Die Punkte bleiben einem nicht ewig erhalten. Je nach Schwere des Vorwurfs darf die Eintragung nach zwei, fünf oder zehn Jahre- nicht mehr verwendet werden. Diese Frist wird Tilgungsfrist genannt. Die Punkte werden nicht sofort gelöscht, sondern erst nach Ablauf einer sog. „Überliegefrist“. Diese beträgt ein weiteres Jahr. In dieser Zeit darf der Inhalt der Eintragungen aber nicht übermittelt und über sie keine Auskunft erteilt werden. Nur d er Betroffene selber bzw. sein Rechtsanwalt/Verteidiger erhalten Kenntnis über die tilgungsreifen Eintragungen. Die Überliegefrist besteht deswegen, weil es bei der Eintragung der Punkte bzw. der Meldung durch die Behörde/das Gericht zu erheblichen Verzögerungen kommen kann. Die Punkte werden nur gelöscht, wenn keine neuen Eintragungen hinzukommen. Wenn neue Punkte eingetragen werden, beginnt eine neue Tilgungsfrist – und zwar für alle Eintragungen, die neuen und die alten ! So kann es durchaus passieren, daß man eine erhebliche Punktzahl aufweist, obwohl man „nur“ einmal pro Jahr auffällt.
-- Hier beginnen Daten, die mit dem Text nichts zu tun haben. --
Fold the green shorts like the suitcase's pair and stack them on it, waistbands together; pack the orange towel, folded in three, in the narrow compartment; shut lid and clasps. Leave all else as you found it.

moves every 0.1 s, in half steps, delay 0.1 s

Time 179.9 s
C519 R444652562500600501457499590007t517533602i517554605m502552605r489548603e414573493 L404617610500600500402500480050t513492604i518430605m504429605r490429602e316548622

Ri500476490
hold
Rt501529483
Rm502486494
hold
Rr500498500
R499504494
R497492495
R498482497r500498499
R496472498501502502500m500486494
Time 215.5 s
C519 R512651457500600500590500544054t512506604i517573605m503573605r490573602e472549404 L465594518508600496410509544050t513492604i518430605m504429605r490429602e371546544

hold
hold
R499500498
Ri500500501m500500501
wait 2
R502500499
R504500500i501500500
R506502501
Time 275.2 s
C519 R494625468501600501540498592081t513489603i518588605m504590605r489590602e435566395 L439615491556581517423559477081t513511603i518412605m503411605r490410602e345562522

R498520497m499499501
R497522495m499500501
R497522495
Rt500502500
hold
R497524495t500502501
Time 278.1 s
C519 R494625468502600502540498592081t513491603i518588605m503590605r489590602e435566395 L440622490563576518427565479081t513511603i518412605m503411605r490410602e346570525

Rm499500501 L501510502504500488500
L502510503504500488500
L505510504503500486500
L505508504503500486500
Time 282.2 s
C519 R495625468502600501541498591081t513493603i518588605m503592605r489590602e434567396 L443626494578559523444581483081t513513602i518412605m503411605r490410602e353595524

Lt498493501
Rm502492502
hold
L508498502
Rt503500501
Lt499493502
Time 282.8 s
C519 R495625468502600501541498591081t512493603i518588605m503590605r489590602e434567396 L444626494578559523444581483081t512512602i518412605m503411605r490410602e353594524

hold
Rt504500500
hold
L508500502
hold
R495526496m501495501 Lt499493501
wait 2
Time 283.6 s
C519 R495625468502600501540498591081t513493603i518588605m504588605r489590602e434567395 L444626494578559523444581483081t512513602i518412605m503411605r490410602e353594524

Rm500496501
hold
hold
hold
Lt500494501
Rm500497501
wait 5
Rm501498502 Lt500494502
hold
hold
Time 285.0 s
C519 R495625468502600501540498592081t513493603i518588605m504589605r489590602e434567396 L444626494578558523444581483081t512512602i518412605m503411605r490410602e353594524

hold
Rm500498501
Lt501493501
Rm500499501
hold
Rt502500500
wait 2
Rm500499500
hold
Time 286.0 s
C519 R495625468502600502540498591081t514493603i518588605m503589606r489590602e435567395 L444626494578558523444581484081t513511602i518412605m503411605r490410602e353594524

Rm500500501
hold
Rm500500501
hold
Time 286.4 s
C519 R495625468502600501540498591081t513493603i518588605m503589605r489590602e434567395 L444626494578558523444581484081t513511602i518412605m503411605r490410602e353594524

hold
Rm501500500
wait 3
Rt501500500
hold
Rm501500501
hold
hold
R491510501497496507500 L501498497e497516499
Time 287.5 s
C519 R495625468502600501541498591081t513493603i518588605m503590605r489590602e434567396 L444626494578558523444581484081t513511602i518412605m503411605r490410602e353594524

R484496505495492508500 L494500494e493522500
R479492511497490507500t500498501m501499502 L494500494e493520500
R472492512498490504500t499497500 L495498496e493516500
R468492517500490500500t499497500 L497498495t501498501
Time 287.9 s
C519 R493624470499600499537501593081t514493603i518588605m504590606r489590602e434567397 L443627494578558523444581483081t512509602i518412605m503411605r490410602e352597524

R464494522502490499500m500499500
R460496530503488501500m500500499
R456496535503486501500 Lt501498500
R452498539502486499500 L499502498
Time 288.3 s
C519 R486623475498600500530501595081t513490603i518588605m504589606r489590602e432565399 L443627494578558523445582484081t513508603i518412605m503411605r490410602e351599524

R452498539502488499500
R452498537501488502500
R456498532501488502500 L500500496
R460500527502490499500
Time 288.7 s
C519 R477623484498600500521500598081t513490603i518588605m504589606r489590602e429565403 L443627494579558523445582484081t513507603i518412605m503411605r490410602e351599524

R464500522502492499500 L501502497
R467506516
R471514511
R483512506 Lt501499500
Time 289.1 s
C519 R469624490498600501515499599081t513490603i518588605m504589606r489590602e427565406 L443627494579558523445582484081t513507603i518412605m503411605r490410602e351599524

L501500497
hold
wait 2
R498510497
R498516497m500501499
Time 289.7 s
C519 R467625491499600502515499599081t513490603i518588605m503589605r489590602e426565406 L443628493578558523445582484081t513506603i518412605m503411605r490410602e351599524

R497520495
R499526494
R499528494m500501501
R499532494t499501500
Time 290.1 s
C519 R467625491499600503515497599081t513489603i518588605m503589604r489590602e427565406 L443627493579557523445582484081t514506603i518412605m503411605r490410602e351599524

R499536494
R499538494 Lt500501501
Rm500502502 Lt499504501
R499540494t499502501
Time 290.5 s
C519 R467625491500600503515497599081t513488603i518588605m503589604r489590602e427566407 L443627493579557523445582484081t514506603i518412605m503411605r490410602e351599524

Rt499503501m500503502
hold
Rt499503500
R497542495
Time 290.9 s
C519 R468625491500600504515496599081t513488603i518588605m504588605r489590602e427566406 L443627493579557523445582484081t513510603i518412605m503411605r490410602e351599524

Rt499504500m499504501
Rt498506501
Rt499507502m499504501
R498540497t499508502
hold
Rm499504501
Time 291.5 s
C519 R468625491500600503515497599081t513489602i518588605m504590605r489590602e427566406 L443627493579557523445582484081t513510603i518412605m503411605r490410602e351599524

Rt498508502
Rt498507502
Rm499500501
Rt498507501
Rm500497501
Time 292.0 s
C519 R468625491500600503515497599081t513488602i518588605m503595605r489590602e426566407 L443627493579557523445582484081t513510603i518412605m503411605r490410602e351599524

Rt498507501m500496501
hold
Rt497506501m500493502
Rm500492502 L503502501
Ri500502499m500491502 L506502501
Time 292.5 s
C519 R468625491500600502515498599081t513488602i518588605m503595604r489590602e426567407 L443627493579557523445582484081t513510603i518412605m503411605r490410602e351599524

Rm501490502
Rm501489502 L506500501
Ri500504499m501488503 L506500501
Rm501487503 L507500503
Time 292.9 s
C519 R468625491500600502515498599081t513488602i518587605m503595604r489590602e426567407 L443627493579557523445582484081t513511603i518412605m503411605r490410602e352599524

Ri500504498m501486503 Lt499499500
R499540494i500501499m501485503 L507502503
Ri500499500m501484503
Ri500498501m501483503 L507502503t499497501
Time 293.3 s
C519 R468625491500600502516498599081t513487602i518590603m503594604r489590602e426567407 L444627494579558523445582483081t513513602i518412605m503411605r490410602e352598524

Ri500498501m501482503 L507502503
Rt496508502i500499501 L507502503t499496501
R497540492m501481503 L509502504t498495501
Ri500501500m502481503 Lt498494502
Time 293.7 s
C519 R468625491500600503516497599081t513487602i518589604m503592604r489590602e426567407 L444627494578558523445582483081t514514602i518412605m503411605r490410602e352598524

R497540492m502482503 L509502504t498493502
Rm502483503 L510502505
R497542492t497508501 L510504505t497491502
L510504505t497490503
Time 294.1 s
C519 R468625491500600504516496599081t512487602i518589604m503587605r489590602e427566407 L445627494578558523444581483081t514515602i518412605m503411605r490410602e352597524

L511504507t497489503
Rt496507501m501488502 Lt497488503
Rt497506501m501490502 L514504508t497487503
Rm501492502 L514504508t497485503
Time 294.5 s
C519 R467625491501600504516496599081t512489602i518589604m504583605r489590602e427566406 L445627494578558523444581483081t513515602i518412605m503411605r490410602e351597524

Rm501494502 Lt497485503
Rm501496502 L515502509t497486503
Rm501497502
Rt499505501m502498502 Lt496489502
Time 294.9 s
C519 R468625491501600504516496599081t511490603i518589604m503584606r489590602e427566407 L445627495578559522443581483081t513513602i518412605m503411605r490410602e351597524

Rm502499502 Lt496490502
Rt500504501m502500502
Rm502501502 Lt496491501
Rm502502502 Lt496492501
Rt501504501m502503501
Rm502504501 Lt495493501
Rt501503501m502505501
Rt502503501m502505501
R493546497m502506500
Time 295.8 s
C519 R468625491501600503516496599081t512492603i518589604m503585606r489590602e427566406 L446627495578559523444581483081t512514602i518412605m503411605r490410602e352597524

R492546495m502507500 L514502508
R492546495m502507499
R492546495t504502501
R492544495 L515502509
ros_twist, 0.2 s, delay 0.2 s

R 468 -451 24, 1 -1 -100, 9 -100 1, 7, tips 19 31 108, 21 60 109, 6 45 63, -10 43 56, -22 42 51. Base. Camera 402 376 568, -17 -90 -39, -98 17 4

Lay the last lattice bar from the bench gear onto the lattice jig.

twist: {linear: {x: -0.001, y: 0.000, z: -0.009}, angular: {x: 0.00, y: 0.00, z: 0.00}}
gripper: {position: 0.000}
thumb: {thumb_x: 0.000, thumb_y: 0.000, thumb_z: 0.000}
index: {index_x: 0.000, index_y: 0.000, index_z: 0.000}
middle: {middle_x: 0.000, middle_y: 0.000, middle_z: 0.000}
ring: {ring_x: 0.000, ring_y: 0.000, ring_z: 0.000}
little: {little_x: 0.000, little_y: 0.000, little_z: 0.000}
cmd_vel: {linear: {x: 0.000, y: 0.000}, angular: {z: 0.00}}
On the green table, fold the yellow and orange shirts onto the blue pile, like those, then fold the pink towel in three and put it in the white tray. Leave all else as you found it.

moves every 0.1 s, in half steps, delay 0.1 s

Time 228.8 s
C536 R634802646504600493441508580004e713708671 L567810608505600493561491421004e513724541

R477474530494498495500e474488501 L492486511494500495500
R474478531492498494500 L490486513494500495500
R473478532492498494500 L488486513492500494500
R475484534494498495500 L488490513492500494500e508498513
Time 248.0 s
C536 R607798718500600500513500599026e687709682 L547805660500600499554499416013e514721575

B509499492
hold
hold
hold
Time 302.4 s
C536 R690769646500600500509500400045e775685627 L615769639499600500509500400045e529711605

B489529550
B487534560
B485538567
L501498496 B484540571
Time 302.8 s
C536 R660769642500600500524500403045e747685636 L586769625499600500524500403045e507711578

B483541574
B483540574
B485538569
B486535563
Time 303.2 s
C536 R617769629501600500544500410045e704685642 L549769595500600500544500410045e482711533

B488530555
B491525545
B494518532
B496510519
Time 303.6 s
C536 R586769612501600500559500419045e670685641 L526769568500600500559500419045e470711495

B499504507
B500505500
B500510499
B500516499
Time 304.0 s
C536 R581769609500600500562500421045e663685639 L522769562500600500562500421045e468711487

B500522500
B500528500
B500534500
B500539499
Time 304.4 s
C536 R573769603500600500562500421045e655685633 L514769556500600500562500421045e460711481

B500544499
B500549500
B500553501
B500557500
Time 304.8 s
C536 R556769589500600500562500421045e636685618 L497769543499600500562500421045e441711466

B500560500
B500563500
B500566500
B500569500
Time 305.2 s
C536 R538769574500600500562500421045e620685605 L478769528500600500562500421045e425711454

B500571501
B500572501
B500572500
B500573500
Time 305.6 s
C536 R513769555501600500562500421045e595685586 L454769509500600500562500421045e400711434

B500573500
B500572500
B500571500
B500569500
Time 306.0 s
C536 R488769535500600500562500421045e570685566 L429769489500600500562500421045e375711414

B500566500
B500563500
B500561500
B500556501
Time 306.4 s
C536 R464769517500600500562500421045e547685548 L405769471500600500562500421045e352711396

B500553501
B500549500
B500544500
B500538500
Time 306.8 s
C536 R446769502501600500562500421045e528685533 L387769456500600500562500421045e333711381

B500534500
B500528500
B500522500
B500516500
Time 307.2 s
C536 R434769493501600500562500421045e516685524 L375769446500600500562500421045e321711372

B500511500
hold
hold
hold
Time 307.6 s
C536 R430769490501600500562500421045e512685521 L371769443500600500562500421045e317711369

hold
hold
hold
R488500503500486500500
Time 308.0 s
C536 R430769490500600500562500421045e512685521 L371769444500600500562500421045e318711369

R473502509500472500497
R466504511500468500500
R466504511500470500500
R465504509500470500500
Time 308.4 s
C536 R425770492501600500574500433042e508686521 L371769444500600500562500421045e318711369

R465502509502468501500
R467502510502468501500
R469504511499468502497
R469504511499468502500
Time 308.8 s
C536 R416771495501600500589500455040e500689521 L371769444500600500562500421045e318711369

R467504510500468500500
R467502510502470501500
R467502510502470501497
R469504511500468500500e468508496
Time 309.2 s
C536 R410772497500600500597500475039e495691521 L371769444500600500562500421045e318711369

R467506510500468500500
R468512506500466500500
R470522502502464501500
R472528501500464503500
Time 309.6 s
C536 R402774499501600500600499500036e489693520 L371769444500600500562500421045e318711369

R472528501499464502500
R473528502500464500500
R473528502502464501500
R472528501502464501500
Im Jahre 2005 hat der Gesetzgeber diesen Mechanismus entscheidend geändert. Findige Betroffene waren angesichts der alten Gesetzeslage, bei der die Rechtskraft der Entscheidung für den Zeitpunkt der Eintragung entscheidend war, zu einem sog. „Punktemanagement“ übergegangen. Die Rechtskraft neuerer Verstöße wurde nach Möglichkeit durch Einlegen von Rechtsbehelfen und Beweisanträgen so lange hinausgezögert, bis der alte Verstoß gelöscht werden mußte. Nach Ansicht der Bundesregierung hatte dies fast Ausmaße eines Mißbrauchs angenommen, so daß eine Neuregelung erfolgte. Es kommt heute also nicht mehr auf den Zeitpunkt der Rechtskraft eines Bescheids oder Urteils an, sondern auf den Tatzeitpunkt. Meines Ermessens hat sich der Gesetzgeber damit keinen Gefallen getan; die Zahl der Rechtsbehelfe/Gerichtsverfahren hat noch eher zugenommen. Insbesondere in unserem ländlichen Gebiet mit einer bisweilen katastrophalen Versorgung durch den öffentlichen Nahverkehr wird insbesondere bei drohenden Fahrverboten oder einem erheblichen Punktestand nach wie vor der Kampf aufgenommen. Das „neuere“ Punktemanagement geht jetzt in die Richtung, daß man versucht, den Ablauf der Überliegefrist zu erreichen (was bedingt, daß die Betroffenen von Anfang an versuchen, die Angelegenheit hinauszuzögern). Das schafft man entweder nur, indem man sich an die Verkehrsregeln hält oder durch Fachkenntnisse des Verteidigers über den Verfahrensablauf bei Behörden und Gerichten. In einigen Großstädten wie Köln oder Düsseldorf vergehen Monate, bis die Angelegenheit nach Einspruch im Rahmen einer Hauptverhandlung überprüft werden.
Es kann nur abgeraten werden von dubiosen Angeboten, wie sie immer wieder mal vornehmlich im Internet auftauchen. So berichtete der Spiegel in seiner Online-Ausgabe jüngst wieder davon, daß man in einschlägigen Internetforen Personen finden kann, die einen Verkehrsverstoß auf sich nehmen und hierfür pro Punkt ca. 300,00 € kassieren (oder mehr bei drohendem Fahrverbot). Die Behörden können nicht in jedem einzelnen Fall kontrollieren, ob die Angaben stimmen oder plausibel sind. Lediglich vereinzelt wird versucht, gegen solche Auswüchse strafrechtlich vorzugehen. Die strafrechtliche Ahndung ist aber mehr als schwierig.